TRIBUNNEWS.COM, YOGYA – Sekalipun Israel menahan diri atas tekanan Gedung Putih untuk tidak langsung membalas Iran, potensi provokasi perang kawasan oleh Israel tetap terbuka.
Kepala Staf Angkatan Bersenjata Israel (IDF) Letjen Herzy Halevi menyatakan balasan yang jelas dan tegas akan dilakukan.
Kapan waktunya, tidak ada penjelasan. Israel mungkin akan melakukan sampai di titik ketika operasi itu bisa diterima penyokong utama Israel di Washington.
Halevi sebagai pemimpin tertinggi militer Israel mengecilkan dampak serangan masif Iran. Ia mengakui ada pangkalan militernya terkena, namun Halevi menyebut kerusakannya minor.
Sejauh ini hingga Selasa (16/4/2024) pagi WIB, konflik Iran-Israel berpindah ke ruang-ruang retorika di publik maupun di markas PBB di New York.
Baca juga: Pesan Iran Jelas, Setiap Jengkal Israel Kini Bisa Dijangkau Rudal Mereka
Baca juga: Apa yang Kita Ketahui saat Iran Gempur Langsung Israel
Namun isu Israel akan membalas serbuan Iran itu menguat di media sosial. Iran juga dikabarkan menyiagakan pasukan pertahanan udara dan pasukan rudalnya.
Tapi lebih dari itu, apa yang terjadi memperlihatkan kemenangan strategis Iran. Bukan soal dampak kerusakan, tapi politis psikologis Iran membuktikan benar-benar bisa jadi lawan sepadan Israel.
Iran menjadi satu-satunya negara di Timur Tengah, selain kelompok Hamas Palestina dan Hizbullah Lebanon yang mampu menggempur langsung negara Israel.
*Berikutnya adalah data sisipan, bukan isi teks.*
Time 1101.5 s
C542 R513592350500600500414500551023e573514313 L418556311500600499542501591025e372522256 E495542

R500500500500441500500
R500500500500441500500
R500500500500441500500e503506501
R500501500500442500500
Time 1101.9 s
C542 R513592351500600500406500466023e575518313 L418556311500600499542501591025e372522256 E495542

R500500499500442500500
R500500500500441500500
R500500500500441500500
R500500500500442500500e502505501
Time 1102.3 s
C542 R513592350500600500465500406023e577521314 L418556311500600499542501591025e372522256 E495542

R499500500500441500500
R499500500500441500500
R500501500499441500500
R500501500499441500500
Serangan strategis yang memperlihatkan keunggulan daan presisinya kekuatan rudal serta drone kamikaze Iran.
Dalam konteks militer, serangan jarak jauh ini bukan main levelnya. Tidak banyak kekuatan di dunia mampu melakukannya secara baik.
Lantas pertanyaannya, benarkah Iran mampu menggunakan sistem buatannya sendiri untuk melakukan pekerjaan yang biasanya hanya mampu ditunjukkan AS, Rusia, China, dan Israel ini?
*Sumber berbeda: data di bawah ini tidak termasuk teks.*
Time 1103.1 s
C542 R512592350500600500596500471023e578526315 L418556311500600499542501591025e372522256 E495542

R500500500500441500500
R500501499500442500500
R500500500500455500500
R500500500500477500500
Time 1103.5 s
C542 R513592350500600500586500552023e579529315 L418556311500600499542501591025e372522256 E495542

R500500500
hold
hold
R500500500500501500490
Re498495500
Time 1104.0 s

Pernyataan Wakil Menlu Rusia Sergey Ryabkov memberi sinyal penting. China dan Rusia punya kontribusi signifikan atas sukses Iran menggempur Israel.
Dengan begitu, apa yang menimpa Israel sesungguhnya gambaran riil pertemuan dua kekuatan raksasa dunia di teknologi militer.
AS dan Eropa di satu sisi, China dan Rusia di sisi lain.